Abu Obeida underlined that Hamas' own ceasefire would last only a week unless Israel fully withdrew troops from Gaza.

"We have given the Zionist enemy one week to pull out of the Gaza Strip, failing which we will pursue the resistance," he said.

"Our arsenal of rockets has not been affected and we continued to fire them during the war without interruption. We are still able to launch them and, thanks be to God, our rockets will strike other targets," in Israel.

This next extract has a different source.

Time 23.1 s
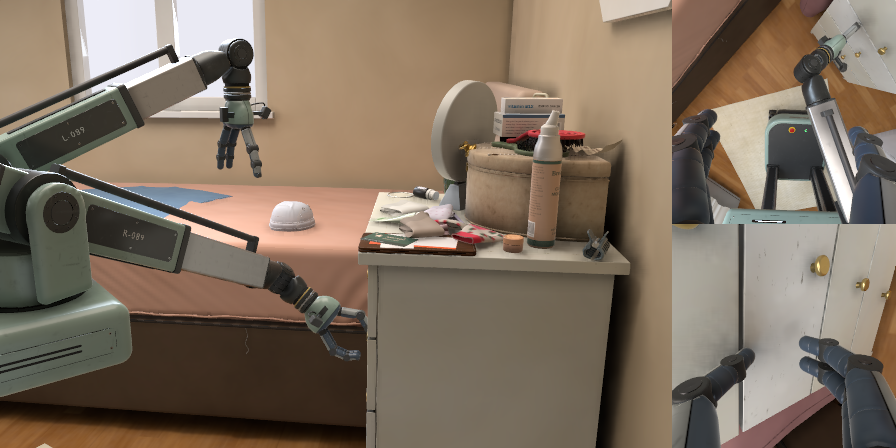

Israel's efforts, backed by the United States and European leaders, to prevent Hamas from re-arming, would also fail, Abu Obeida said.

"Let them do what they want. Bringing in weapons for the resistance and making them is our mission and we know full well how to acquire weapons.

"What we lost during this war in terms of military capability is small and we managed to compensate for most of it even before the war ended."

Iranian President Mahmoud Ahmadinejad congratulated Hamas on "victory" while at an Arab summit in Kuwait City, Syrian President Bashar al-Assad called for Israel to be branded a terrorist state.

"Arabs should declare an unequivocal support for the Palestinian resistance ... I call on the Arab summit to officially declare Israel as a terrorist state for the crime it did in Gaza," Assad said.

"Ceasefire does not mean the end of aggression as the invading forces are still in Gaza."

Kuwait's Emir Sheikh Sabah al-Ahmad al-Sabah opened the meeting with a call for collective Arab measures and "practical steps to stabilise the ceasefire" while Saudi King Abdullah bin Abdulaziz announced the donation of one billion dollars for the reconstruction of the battered Gaza Strip.

Amid the lull, Israel agreed to let nearly 200 trucks loaded with humanitarian aid into Gaza and to supply 400,000 litres of fuel to the territory, an official said.

A total of 40,000 tonnes of food and medicines had been transported into Gaza since the offensive began, military administration spokesman Major Peter Lerner said.

European leaders who had travelled to Israel after attending a summit in Egypt urged the Jewish state to follow up the ceasefire by completely withdrawing troops and opening the territory's border crossings.

French President Nicolas Sarkozy called for a major international conference to "allow us to establish peace this year."

Israel's decision to call a unilateral ceasefire in its war on Hamas came after it won pledges from Washington and Cairo to help prevent arms smuggling into the Gaza Strip -- a task in which Europe has also pledged to help.